Group k-fold cross-validation is a variant of cross-validation that ensures that samples within the same group always appear in the same fold during the cross-validation process. This means no group appears in both training and validation datasets. The difference between regular cross-validation and group cross-validation is visualized in Image 4.

Image 4: Visualization of cross-validation and group cross-validation
Each bar represents one iteration. The yellow section of the bar represents the validation fold and the gray section represents the training folds. The last bar represents groups inside the data. The groups on these images are for visualization purposes only and do not represent our data. If we look at the plot on the right we can see that no groups are in both validation and training folds (yellow and gray sections) in any of the cross-validation iterations. This is not the case in the left plot.
By using group k-fold, the model gets to see all the samples from each group during training and testing, which helps it better generalize to new, unseen groups.

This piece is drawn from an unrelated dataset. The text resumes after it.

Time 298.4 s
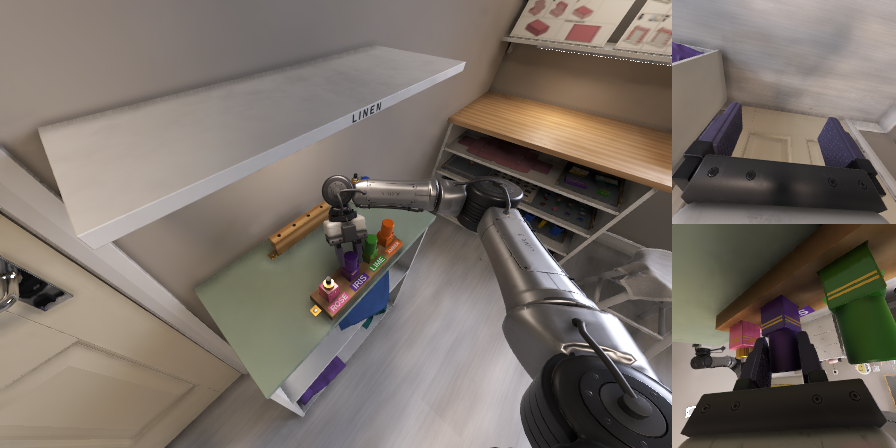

Model training and results
We can finally train our machine learning models. For training, we used nested group k-fold cross-validation and tuned the hyperparameters with a grid search. To evaluate our model we used mean absolute error (MAE) which is simply the absolute value of a difference between the predicted and true value of an affect. Models that were tried were: linear regression, random forest, support vector machine, and simple neural networks. Support vector machines provided the best results with errors being 0.650 for the positive affect and 0.629 for the negative affect.
Final thought
For a final thought, it is important to point out the importance of data privacy. We managed to gain significant insight into the mental state of high school students using a small dataset of only 150 subjects. Imagine what could be done if the dataset was scaled to several million or even a billion users that are available to big data companies.